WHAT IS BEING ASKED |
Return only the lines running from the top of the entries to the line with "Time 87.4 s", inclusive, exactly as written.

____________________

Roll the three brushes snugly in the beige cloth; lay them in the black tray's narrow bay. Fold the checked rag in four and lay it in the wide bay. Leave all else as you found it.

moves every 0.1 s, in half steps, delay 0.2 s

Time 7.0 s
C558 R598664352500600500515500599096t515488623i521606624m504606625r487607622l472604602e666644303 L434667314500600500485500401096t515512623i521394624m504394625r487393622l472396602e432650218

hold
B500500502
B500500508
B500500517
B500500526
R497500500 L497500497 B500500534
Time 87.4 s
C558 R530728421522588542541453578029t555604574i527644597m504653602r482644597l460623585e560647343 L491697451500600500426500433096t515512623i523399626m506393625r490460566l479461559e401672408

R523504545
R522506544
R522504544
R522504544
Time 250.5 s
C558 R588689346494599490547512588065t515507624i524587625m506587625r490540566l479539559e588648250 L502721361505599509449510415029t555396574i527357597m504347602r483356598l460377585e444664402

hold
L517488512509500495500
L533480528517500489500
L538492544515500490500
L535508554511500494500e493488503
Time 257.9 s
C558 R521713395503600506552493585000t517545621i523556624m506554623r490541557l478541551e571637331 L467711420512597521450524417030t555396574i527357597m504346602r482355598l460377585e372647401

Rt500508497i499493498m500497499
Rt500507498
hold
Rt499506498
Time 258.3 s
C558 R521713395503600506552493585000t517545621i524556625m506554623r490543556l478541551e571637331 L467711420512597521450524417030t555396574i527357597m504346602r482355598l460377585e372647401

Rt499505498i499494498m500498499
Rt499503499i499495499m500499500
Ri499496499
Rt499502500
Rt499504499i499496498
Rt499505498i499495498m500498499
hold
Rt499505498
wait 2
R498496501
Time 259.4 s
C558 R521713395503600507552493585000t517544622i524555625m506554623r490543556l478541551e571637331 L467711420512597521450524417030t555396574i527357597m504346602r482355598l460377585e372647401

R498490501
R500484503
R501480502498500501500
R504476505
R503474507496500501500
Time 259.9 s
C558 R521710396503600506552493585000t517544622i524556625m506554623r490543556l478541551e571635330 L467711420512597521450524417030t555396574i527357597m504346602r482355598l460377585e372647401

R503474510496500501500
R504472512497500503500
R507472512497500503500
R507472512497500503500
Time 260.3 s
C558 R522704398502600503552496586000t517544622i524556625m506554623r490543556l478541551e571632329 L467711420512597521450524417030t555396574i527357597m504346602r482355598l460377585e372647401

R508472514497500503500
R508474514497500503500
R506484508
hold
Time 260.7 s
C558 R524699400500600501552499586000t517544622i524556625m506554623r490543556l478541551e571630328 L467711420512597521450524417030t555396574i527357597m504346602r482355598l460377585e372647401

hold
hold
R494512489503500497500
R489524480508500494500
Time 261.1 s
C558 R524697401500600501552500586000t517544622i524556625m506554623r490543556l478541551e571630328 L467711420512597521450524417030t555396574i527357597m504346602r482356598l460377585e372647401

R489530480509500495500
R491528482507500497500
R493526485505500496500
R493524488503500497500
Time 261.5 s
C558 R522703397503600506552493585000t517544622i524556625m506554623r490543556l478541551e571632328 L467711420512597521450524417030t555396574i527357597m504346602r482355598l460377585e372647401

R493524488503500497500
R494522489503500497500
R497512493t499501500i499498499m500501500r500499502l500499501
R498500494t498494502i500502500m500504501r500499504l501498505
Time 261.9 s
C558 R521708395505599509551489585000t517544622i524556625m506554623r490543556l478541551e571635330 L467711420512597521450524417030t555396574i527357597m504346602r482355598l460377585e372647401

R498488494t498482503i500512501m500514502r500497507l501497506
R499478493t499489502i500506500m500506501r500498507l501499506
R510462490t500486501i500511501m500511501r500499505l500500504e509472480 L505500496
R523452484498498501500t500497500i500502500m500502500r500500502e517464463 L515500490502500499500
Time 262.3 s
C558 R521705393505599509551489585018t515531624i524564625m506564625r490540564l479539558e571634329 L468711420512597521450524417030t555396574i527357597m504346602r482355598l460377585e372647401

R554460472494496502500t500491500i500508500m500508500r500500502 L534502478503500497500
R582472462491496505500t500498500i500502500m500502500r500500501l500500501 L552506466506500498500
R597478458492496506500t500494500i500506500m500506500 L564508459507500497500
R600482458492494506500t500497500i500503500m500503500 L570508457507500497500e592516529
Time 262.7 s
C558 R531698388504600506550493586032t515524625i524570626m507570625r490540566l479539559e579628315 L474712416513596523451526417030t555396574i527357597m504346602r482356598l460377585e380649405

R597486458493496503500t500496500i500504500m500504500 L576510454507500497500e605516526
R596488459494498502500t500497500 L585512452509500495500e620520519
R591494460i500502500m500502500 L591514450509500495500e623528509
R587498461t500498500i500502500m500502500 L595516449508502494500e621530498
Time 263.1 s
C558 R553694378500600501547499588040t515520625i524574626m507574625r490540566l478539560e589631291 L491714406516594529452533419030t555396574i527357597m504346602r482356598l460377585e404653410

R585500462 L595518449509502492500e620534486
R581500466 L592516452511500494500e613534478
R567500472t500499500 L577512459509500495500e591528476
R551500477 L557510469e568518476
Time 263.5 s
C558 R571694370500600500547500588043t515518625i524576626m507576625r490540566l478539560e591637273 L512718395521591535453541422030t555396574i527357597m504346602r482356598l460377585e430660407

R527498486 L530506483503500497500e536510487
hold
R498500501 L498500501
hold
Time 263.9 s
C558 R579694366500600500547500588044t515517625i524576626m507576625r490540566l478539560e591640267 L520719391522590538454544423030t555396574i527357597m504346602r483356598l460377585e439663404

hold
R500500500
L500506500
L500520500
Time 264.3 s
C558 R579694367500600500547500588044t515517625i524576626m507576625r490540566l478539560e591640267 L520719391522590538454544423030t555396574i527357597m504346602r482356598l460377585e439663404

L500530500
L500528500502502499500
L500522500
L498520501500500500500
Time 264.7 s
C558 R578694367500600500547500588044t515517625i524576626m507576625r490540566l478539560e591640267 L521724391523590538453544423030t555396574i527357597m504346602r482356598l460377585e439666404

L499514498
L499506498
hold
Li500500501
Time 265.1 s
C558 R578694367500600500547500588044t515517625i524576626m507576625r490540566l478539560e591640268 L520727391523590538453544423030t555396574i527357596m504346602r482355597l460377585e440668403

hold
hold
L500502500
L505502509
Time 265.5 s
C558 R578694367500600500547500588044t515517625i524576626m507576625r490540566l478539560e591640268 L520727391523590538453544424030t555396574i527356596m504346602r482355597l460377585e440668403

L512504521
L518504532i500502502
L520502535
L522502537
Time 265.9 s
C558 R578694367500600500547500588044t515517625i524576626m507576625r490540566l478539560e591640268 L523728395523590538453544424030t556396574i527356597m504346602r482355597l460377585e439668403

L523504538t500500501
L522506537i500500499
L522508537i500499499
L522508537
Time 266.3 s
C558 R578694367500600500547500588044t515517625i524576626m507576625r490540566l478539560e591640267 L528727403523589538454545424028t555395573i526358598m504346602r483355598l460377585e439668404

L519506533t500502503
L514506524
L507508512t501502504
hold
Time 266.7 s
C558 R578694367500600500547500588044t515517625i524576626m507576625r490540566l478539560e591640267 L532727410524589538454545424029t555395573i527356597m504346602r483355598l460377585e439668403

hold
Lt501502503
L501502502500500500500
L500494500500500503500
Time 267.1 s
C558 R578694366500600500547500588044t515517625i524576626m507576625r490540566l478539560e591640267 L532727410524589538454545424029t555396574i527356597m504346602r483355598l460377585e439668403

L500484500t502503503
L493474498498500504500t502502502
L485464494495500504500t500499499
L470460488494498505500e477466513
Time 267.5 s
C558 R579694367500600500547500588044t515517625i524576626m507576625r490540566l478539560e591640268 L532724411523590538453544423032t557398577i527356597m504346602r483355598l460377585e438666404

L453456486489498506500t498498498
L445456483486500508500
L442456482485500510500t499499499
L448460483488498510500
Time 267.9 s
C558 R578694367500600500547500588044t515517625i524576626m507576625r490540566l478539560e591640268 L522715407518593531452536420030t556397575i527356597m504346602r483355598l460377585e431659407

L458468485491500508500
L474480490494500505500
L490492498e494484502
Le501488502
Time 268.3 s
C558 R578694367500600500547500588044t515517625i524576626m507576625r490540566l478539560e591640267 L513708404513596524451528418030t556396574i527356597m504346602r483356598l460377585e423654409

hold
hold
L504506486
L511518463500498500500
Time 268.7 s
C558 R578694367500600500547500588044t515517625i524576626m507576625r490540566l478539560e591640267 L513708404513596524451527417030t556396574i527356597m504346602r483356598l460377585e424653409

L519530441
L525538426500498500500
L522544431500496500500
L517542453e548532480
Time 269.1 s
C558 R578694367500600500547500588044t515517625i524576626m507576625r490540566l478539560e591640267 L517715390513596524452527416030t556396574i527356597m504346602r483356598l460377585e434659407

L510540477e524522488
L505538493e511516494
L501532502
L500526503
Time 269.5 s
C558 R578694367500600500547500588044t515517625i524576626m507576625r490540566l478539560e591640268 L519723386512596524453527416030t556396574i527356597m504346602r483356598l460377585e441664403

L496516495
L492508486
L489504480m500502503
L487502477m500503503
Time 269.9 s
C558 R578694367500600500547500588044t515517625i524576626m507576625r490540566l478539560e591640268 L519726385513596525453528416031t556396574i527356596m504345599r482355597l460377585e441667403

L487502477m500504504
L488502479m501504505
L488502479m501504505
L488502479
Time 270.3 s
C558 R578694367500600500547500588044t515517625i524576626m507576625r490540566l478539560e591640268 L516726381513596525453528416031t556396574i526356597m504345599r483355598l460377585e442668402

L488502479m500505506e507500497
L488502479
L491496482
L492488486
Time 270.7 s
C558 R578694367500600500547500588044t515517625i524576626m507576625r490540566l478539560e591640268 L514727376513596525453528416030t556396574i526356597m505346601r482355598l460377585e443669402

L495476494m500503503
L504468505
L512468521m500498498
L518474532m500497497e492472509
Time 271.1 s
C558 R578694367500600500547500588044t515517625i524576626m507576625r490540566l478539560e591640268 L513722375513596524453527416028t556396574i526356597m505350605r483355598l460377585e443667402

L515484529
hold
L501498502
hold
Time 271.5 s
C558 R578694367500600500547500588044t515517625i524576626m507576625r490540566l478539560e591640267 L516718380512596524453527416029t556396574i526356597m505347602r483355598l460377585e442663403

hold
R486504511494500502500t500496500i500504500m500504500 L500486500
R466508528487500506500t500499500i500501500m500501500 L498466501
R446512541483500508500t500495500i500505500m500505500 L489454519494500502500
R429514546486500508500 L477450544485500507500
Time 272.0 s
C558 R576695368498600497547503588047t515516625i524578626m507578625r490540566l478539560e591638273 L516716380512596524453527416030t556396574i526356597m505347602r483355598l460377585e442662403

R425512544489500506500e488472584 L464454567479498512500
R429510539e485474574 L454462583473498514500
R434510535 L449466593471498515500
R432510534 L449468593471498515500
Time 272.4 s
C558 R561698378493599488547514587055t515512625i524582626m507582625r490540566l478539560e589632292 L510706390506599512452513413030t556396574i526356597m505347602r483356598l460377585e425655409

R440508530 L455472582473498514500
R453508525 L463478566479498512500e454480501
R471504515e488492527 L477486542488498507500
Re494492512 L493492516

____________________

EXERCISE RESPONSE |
Roll the three brushes snugly in the beige cloth; lay them in the black tray's narrow bay. Fold the checked rag in four and lay it in the wide bay. Leave all else as you found it.

moves every 0.1 s, in half steps, delay 0.2 s

Time 7.0 s
C558 R598664352500600500515500599096t515488623i521606624m504606625r487607622l472604602e666644303 L434667314500600500485500401096t515512623i521394624m504394625r487393622l472396602e432650218

hold
B500500502
B500500508
B500500517
B500500526
R497500500 L497500497 B500500534
Time 87.4 s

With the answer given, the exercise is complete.